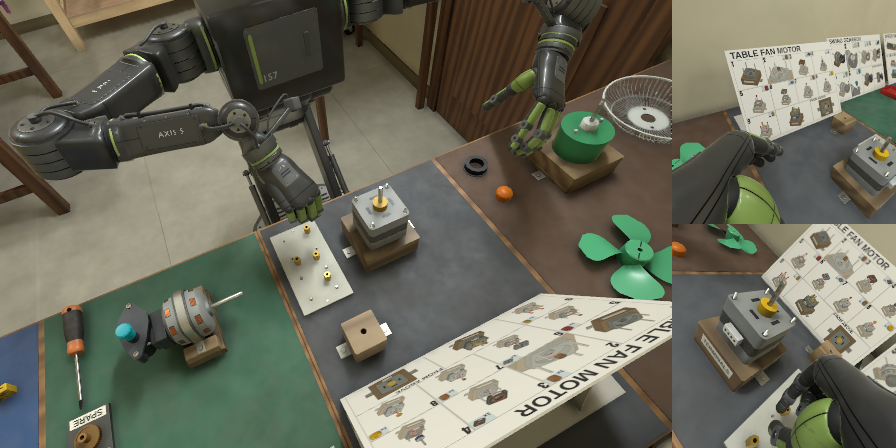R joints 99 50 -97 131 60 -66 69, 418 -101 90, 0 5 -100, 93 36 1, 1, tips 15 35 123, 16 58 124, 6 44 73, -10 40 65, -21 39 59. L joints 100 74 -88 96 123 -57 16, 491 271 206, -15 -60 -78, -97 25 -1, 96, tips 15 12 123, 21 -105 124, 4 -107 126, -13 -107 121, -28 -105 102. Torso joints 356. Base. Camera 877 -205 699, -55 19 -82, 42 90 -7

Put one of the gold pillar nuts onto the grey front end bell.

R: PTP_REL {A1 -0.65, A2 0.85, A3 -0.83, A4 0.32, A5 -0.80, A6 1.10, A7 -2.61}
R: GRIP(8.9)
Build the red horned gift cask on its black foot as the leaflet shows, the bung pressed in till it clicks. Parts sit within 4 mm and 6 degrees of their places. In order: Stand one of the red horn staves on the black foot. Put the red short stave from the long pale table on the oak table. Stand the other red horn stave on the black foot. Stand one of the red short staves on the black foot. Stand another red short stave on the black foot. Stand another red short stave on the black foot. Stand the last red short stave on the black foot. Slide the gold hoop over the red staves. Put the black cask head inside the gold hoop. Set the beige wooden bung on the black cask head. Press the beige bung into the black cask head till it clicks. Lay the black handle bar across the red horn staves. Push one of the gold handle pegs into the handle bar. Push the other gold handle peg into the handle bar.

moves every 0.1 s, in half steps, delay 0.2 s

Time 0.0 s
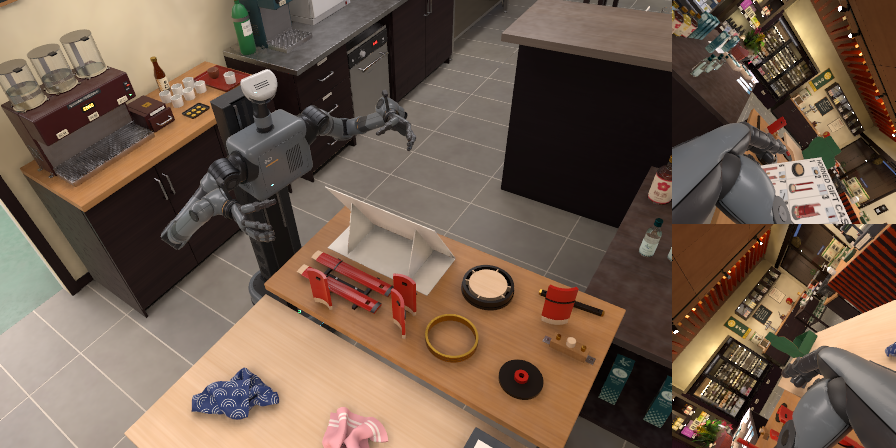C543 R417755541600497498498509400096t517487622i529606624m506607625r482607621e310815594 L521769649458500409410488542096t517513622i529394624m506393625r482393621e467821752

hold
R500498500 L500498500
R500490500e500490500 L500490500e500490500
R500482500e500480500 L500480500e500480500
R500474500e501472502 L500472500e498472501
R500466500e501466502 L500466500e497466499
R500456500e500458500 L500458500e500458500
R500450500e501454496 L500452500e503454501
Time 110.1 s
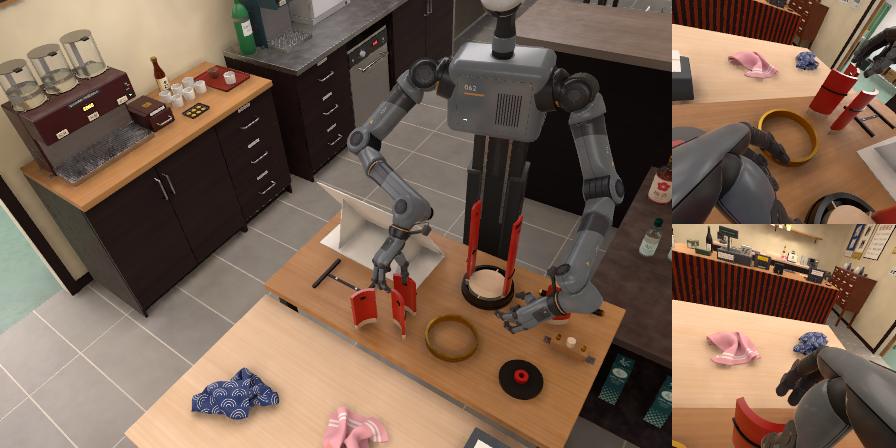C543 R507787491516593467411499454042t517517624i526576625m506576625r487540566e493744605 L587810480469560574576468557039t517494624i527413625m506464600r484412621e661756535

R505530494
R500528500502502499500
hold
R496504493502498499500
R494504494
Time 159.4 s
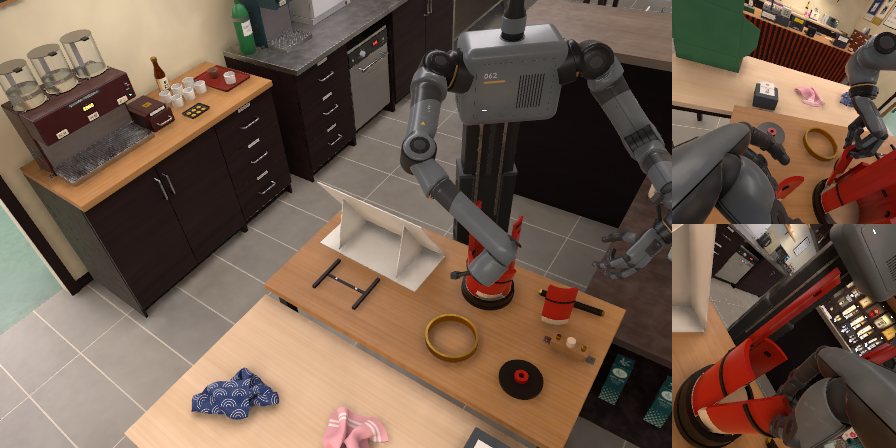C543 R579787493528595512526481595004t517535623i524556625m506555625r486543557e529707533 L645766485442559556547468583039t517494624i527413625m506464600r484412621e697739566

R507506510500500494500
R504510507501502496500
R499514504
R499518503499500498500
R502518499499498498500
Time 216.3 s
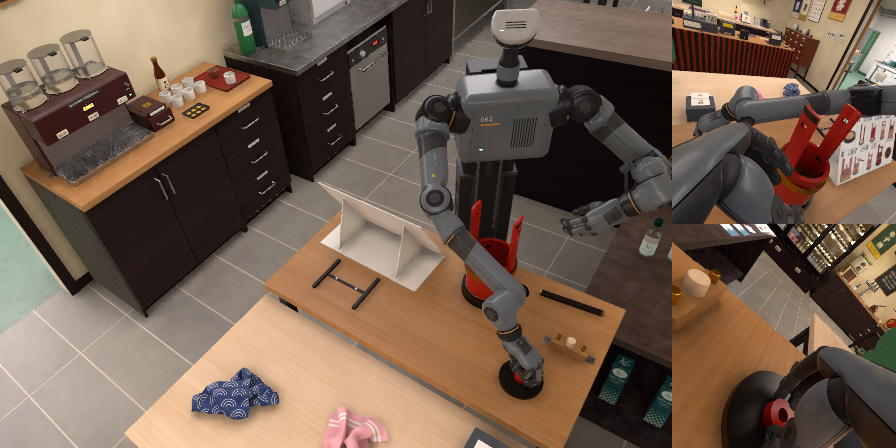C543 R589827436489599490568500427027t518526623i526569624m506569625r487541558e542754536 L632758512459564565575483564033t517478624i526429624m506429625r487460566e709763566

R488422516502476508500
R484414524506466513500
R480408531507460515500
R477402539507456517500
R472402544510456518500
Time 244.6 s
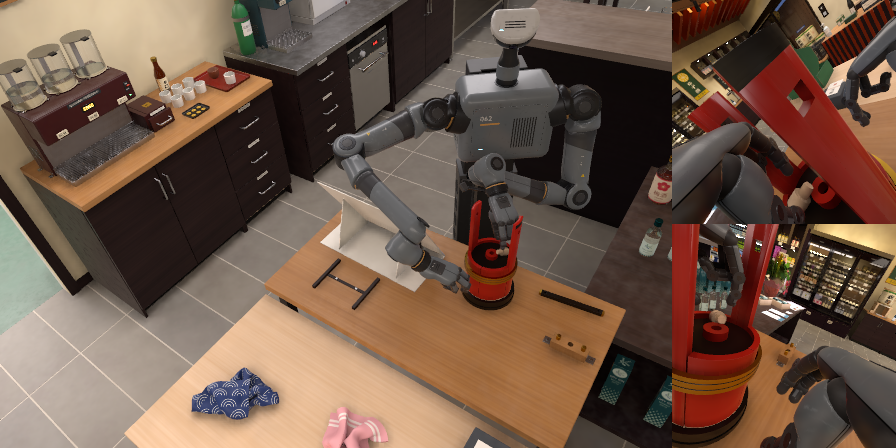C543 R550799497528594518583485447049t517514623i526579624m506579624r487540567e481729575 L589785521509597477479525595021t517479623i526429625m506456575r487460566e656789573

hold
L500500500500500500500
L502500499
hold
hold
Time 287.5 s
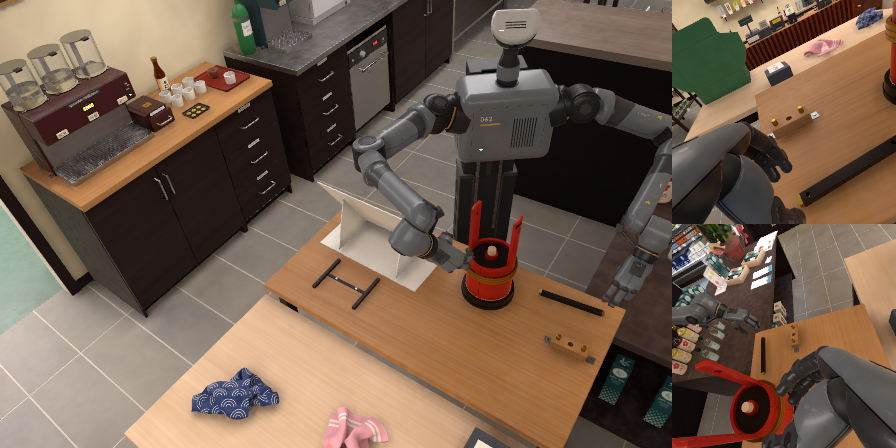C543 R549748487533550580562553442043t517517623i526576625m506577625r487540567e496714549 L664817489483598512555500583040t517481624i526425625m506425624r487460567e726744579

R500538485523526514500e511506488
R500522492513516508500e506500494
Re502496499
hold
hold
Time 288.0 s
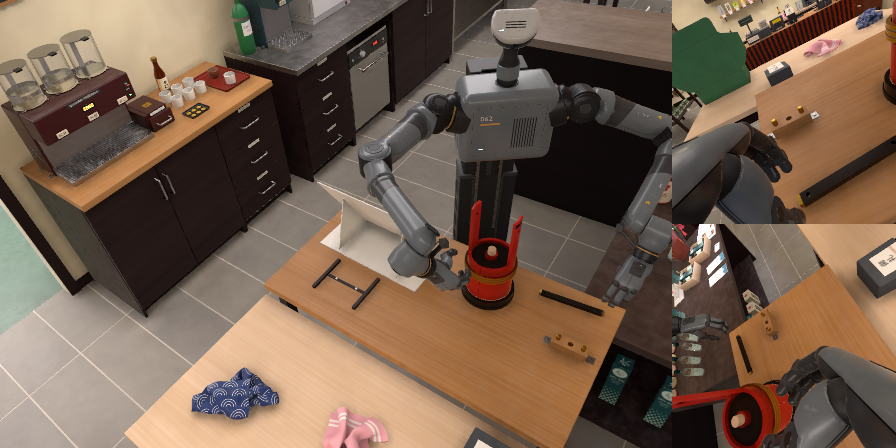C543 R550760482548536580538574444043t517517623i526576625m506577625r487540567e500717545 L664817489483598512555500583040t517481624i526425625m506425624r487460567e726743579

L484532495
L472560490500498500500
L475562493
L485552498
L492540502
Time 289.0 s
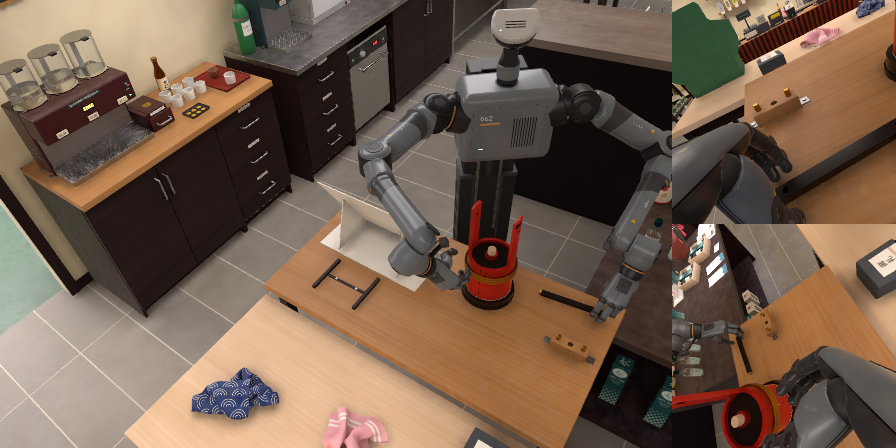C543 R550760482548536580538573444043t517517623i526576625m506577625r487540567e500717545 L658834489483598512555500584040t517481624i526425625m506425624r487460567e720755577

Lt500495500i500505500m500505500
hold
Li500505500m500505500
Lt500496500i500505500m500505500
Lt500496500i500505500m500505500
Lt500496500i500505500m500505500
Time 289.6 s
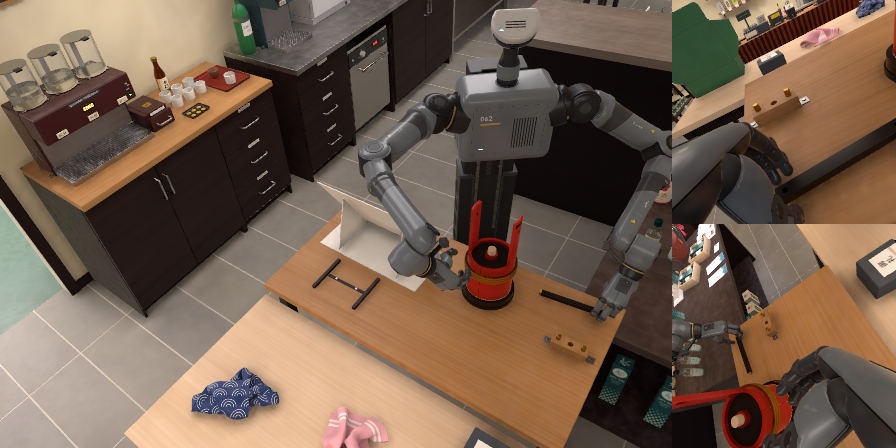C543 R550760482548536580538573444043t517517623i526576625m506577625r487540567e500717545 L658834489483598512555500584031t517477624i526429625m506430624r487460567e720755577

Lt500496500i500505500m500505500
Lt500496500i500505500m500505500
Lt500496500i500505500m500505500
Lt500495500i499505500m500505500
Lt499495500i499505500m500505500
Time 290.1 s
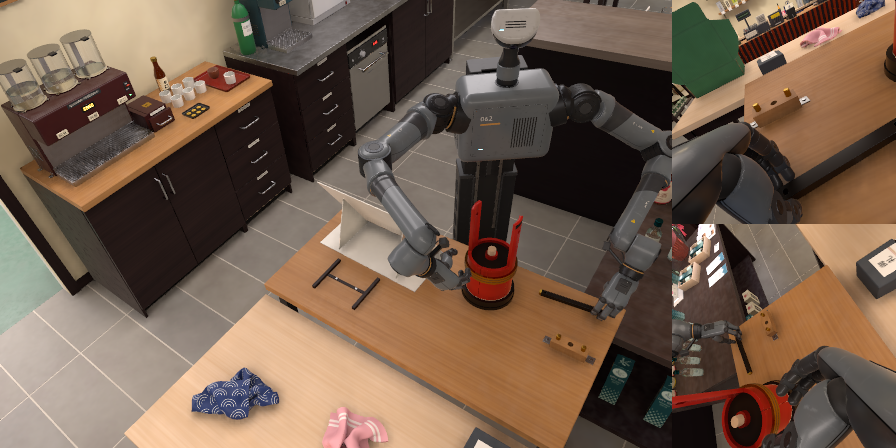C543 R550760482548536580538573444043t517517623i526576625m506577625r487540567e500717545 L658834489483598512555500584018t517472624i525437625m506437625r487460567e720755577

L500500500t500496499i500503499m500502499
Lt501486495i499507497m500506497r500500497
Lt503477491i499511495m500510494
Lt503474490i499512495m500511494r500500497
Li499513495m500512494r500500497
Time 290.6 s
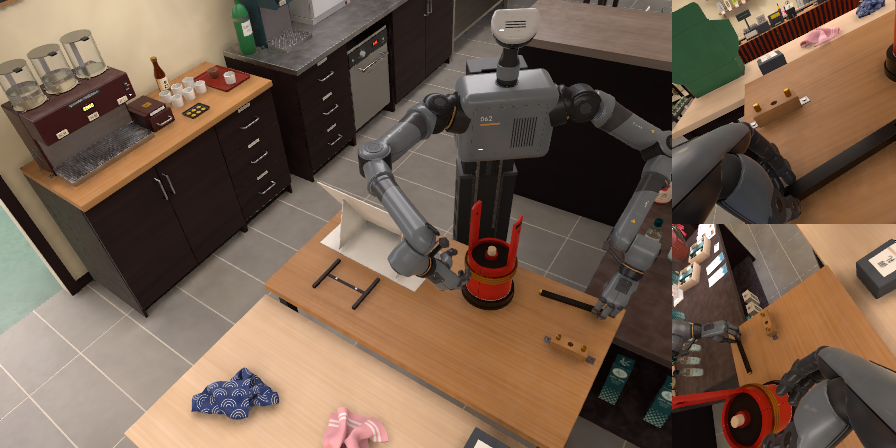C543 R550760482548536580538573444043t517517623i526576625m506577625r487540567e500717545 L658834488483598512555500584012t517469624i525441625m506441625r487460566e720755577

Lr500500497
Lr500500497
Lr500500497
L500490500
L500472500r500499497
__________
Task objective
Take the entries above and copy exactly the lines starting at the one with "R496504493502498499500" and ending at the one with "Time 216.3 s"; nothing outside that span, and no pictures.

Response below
R496504493502498499500
R494504494
Time 159.4 s
C543 R579787493528595512526481595004t517535623i524556625m506555625r486543557e529707533 L645766485442559556547468583039t517494624i527413625m506464600r484412621e697739566

R507506510500500494500
R504510507501502496500
R499514504
R499518503499500498500
R502518499499498498500
Time 216.3 s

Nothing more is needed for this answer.